If you would like to see examples of research use statements, or if you’re curious about what others are doing with the available data, you can view research use statements from approved users on the public study page for each study currently released in dbGaP. See an EGRP webpage containing examples of research use statements and non-technical summaries.
An Evolving Resource
In just a few years, dbGaP has expanded from a database housing only a few GWAS to a large collection of hundreds of different studies. Because of its rapid growth, the process for submitting and requesting data is evolving, and dbGap is always looking for ways to improve the process. Investigators who have been granted access to datasets have the opportunity to provide feedback on dbGaP and the data access process as part of their annual progress reports.
Invitation to Share Comments
EGRP invites comments on the following subjects: (1) examples of how you have used existing data from dbGaP or other public repositories in your own research; (2) ideas for leveraging existing shared data to accelerate cancer research; and (3) other resource-sharing needs.
Connect with Us at the 2013 AACR Annual Meeting
EGRP staff will be participating in an NCI-sponsored session entitled “Advancing Scientific Progress through Genomic Data Sharing” at the 2013 AACR Annual Meeting from 2:00 – 3:30 p.m. on Sunday, April 7th. EGRP staff will also be available on April 7th from 3:30 – 4:00 p.m. at the NCI exhibit booth for a Meet-the-Experts session, “Bridging the GaP: Accessing Cancer Datasets in the database of Genotypes and Phenotypes.” We hope AACR attendees will join us for these informative discussions of this topic.
Tiffany Green, M.H.S., M.P.H. is an employee of Kelly Scientific Services and works as a Program Analyst in the Epidemiology and Genomics Research Program’s (EGRP) Host Susceptibility Factors Branch (HSFB). She supports NCI’s implementation of the NIH GWAS Data Sharing Policy and works closely with NCI’s GWAS Program Administrator, the Data Access Committee, and other EGRP staff. Ms. Green also engages in projects relating to ethical issues in public health and human subjects research and support trans-NCI bioethics activities.
Ms. Green was previously a Cancer Research Training Award Fellow in EGRP and has interned previously with the National Human Genome Research Institute, where she worked on lung cancer and prostate cancer studies. She has also worked with multiple health departments in Georgia.
Charlisse Caga-anan, J.D. is a Program Director in EGRP’s HSFB. In this capacity, she works to implement the NIH GWAS Data Sharing Policy and grow NCI’s portfolio of bioethics research grants.

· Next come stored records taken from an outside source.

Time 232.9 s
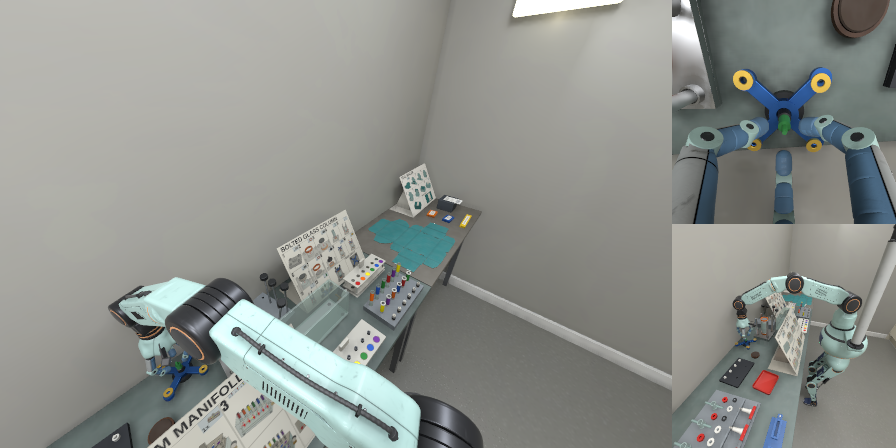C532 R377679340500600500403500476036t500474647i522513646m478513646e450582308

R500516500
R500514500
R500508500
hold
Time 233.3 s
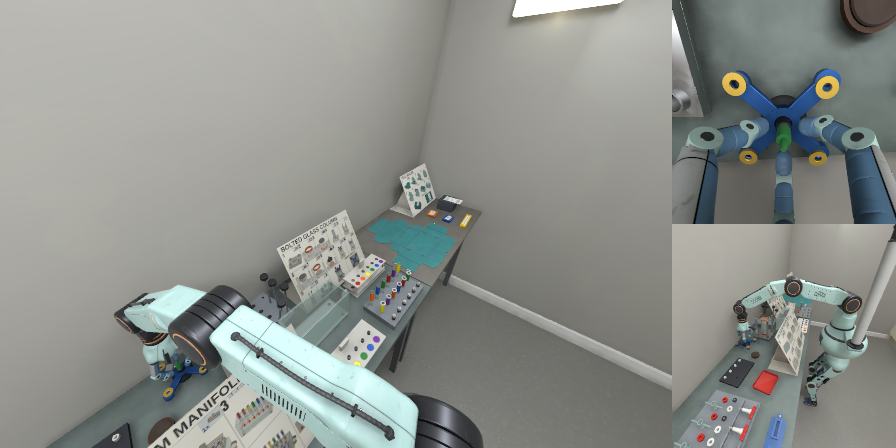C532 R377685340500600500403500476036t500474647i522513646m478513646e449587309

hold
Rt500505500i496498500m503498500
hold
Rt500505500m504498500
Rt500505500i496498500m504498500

Prior to joining EGRP, Ms. Caga-anan was a Postdoctoral Scholar at the Center for Genetic Research Ethics and Law, an NIH-funded Center for Excellence in Ethical, Legal, and Social Implications (ELSI) Research. In this capacity she conducted research pertaining to ELSI issues in genetics/genomics research. Ms. Caga-anan also completed the Cleveland Fellowship in Advanced Bioethics, during which she trained in clinical ethics consultation and examined ethical and legal issues in pediatrics, clinical genetics, genetics/genomics research, and human subjects research generally.

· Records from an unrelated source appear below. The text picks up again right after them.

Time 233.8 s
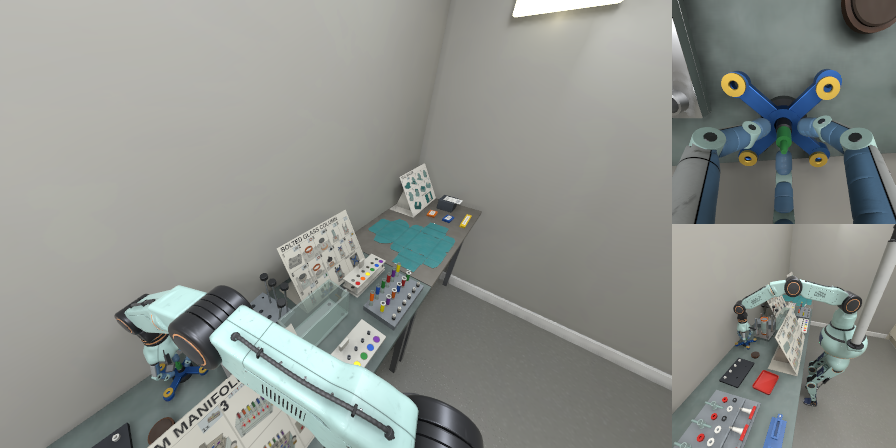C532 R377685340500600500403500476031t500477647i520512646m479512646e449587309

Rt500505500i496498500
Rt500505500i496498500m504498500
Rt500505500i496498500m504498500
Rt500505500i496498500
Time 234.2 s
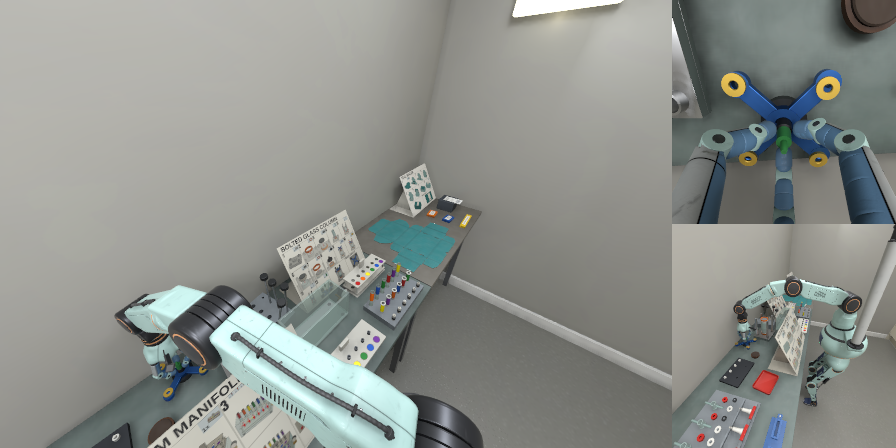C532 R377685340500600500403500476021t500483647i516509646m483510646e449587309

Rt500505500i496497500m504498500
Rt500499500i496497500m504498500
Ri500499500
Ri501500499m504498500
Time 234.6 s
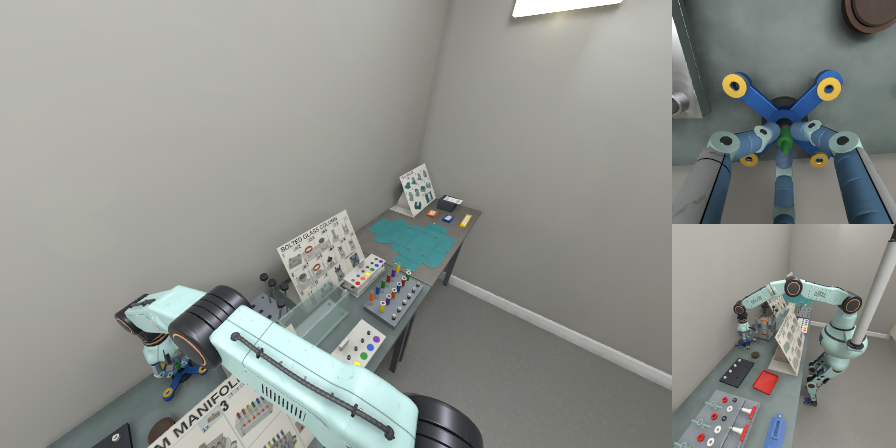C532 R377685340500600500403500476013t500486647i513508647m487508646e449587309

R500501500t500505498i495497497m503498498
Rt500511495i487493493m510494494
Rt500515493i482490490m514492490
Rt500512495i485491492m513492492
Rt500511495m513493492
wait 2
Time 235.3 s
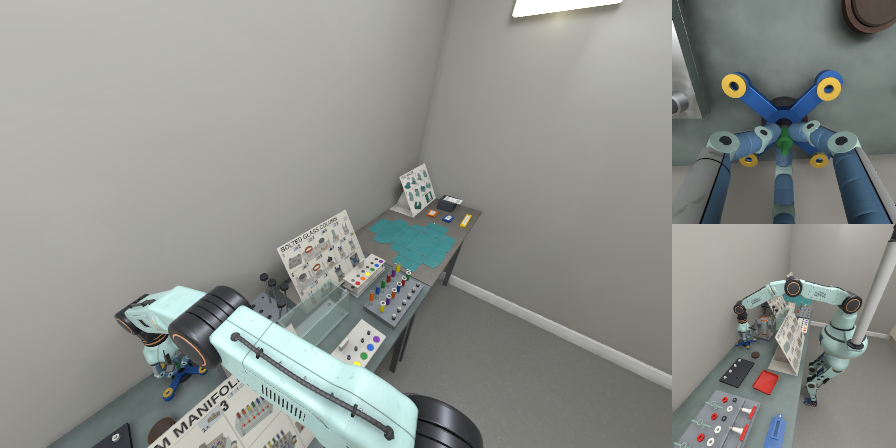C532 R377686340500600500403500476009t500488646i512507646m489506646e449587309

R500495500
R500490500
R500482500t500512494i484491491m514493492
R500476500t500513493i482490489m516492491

Carolyn M. Hutter, Ph.D. is a Program Director in the EGRP’s HSFB. Her responsibilities include expanding and managing a portfolio of grants that supports the development and implementation of more sophisticated methods in statistical genetics and genetic epidemiology for studies of complex diseases such as cancer. This includes a focus on the many analytic and computational challenges accompanying the application of next generation sequencing technologies to large scale epidemiology studies.

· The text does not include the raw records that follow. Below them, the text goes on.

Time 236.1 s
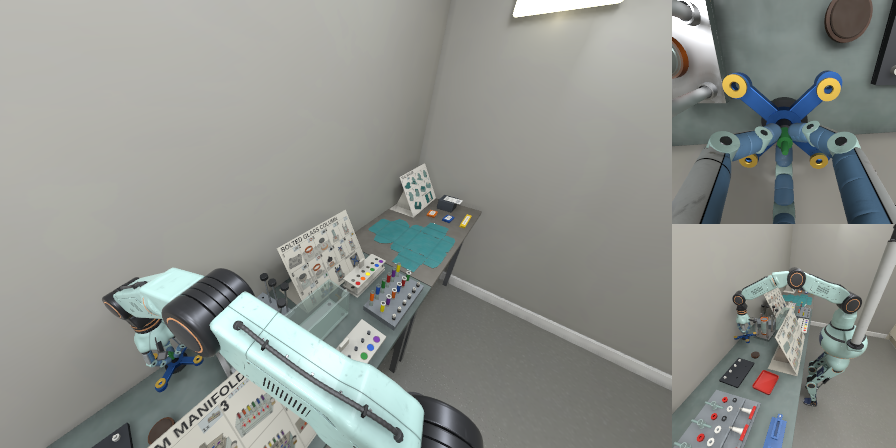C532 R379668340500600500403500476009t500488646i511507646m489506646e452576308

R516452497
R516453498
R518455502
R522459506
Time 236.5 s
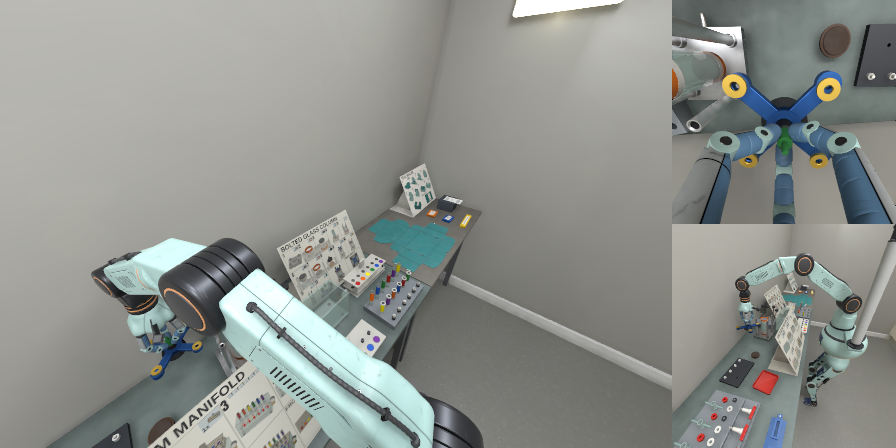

Prior to joining EGRP, Dr. Hutter was a Senior Staff Scientist in the Cancer Prevention Program at the Fred Hutchinson Cancer Research Center and a Lecturer in the Epidemiology Department at the University of Washington. Her previous research focused on the role that genetic and environmental factors play in the risk of colorectal cancer, Parkinson’s disease, and other complex phenotypes.